To get the perfect crumb to your coffee pistachio cake, cream the margarine and sugar on high until light and pale, approximately 3 minutes. It is imperative that you gently fold in the remaining ingredients to ensure you don’t remove all the air you have just whipped into the cake.
I’m a coffee fiend so I often enjoy this cake alongside an espresso for that extra dose of coffee. Best consumed early in the morning to get that caffeine hit all day long; plus it’s another excuse to eat cake for breakfast.
Leave a comment and let me know how you get on making this coffee pistachio cake. I’d love to see your creations over on instagram!
More bakes and sweet treats
Coffee pistachio cake
Equipment
- Food processor
- Electric whisk
Ingredients
For the sponge
- 150 mls unsweetened oat milk
- 1 tsp lemon juice
- 90 g caster sugar
- 90 g light muscovado sugar
- 80 g margarine
- 180 g plain flour
- Generous pinch of cinnamon
- Pinch of nutmeg
- 2 tsp baking powder
- 1/2 tsp baking soda
- 2.5 tbsp instant coffee dissolved in 1tbsp hot water
For the buttercream
- 75 g vegetable shortening room temperature
- 75 g margarine room temperature
- 215 g icing sugar
- 100 g pistachios
- 1 tsp vanilla
- 1.5 tbsp oat milk
- 1/4 tsp salt
For the coffee glaze
- 1/2 tbsp coffee
- 1/2 tbsp water
- 75 g caster sugar
- 10 g margarine
- 1 tbsp oat milk
- 50 g chopped toasted pistachios to decorate
Instructions
- Lightly grease and line 2 x 18.5cm / 7.25" sandwich tins. Pre heat the oven to 180/ 160 fan / gas 4.

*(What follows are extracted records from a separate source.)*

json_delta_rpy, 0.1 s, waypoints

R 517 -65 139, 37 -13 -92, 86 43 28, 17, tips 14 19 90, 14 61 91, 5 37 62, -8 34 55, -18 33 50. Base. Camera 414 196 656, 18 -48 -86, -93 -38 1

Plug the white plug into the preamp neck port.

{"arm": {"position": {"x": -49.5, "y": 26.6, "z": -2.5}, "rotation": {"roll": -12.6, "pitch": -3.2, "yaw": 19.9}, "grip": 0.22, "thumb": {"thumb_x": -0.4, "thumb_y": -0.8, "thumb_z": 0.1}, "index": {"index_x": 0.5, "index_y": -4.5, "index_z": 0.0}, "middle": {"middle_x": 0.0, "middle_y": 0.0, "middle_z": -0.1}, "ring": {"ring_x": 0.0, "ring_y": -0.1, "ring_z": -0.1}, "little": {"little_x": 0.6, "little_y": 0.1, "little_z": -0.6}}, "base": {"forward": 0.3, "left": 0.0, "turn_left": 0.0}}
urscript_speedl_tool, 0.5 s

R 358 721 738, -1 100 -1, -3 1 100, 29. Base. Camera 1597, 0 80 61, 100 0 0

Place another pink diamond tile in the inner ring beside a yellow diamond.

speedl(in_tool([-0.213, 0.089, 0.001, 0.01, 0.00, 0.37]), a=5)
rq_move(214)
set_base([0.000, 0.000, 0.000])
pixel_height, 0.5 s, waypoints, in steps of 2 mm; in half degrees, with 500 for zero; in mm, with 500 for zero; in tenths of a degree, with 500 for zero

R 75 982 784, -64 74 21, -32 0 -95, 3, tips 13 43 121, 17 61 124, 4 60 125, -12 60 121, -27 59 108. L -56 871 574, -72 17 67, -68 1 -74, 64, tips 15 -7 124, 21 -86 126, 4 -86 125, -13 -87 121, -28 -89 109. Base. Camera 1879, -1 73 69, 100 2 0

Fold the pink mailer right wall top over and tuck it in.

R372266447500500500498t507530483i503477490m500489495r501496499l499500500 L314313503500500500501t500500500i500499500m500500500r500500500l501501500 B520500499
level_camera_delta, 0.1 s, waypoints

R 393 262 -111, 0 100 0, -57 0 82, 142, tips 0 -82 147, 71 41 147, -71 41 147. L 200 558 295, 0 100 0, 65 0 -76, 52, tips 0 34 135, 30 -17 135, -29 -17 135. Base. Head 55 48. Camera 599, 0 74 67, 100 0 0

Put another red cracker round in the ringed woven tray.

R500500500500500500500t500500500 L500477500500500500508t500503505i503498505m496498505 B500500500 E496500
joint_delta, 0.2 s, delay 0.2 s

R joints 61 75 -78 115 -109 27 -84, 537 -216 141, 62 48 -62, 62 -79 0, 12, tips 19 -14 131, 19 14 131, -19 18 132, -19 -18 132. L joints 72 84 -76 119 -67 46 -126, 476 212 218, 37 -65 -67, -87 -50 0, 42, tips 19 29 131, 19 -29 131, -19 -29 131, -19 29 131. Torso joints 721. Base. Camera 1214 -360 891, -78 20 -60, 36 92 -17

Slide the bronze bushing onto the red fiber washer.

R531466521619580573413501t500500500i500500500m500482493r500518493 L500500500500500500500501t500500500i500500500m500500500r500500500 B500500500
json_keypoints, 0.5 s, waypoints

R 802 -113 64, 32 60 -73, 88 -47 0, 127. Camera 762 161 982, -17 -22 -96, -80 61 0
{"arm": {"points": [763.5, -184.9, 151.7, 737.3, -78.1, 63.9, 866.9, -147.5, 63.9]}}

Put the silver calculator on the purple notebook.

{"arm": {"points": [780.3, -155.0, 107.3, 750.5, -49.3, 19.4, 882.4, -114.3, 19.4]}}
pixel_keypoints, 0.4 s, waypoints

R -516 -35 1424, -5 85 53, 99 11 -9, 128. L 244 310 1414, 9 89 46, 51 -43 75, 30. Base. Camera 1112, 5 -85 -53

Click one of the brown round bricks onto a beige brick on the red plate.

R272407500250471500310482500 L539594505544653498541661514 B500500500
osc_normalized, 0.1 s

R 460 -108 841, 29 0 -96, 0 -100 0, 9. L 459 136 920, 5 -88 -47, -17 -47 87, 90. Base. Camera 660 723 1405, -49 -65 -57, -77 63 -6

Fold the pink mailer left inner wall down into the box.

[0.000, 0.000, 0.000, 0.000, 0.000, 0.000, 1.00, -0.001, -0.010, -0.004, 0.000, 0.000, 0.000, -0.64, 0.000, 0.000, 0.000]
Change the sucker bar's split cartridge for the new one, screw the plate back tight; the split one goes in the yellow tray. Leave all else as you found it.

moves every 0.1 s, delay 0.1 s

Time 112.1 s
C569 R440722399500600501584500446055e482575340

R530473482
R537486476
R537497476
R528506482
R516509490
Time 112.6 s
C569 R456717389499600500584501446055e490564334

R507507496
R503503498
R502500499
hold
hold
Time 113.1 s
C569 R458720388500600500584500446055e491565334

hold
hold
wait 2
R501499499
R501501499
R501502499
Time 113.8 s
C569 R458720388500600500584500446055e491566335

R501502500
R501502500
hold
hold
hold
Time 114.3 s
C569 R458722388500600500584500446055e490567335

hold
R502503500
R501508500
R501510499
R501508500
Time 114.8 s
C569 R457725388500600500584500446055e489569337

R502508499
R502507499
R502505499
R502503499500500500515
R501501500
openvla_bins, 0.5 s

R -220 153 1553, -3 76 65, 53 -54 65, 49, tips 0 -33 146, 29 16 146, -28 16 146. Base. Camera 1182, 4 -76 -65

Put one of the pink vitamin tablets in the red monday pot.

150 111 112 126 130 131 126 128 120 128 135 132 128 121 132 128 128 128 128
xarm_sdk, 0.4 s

- Make the buttermilk by whisking the lemon into the oat milk, then set aside.
- Sift the sugar to remove any large clumps. Use an electric whisk on high to cream the margarine and sugar until light and pale and fluffy, approximately 3 minutes.
- Mix in the buttermilk. Then gently fold in the sifted flour, nutmeg, cinnamon, baking powder and bicarbonate of soda. Finally fold in the dissolved coffee.
- Divide the cake mixture between the 2 tins. Bake for 25 minutes on the middle shelf.
- Remove from the oven and cool for 5 minutes in the tin. Carefully turn the sponges out onto a wire rack and allow to cool completely.
- To make the coffee glaze, add the coffee, water and sugar to a saucepan and bring to a boil. While the syrup is vigorously bubbling, continuously stir for 2 minutes. Turn off the heat and stir in the margarine and oat milk. Pour into a heat proof bowl and leave to cool.
- To make the buttercream, in a mixing bowl use an electric whisk to cream the vegetable shortening and margarine. Sift in the icing sugar in thirds, mixing well between each addition. Mix in the vanilla, oat milk and salt. Blend 100g pistachios in a coffee grinder or food processor until fine, then stir into the buttercream.
- Lightly toast the remaining whole pistachios by adding to a pan over a moderate heat. Toast for 3-4 minutes and lightly browned. To assemble the cake, spread half the buttercream over one sponge and gently place the second on top. Spread over the remaining buttercream and drizzle over the coffee glaze. Finish by decorating the cake with the toasted pistachios.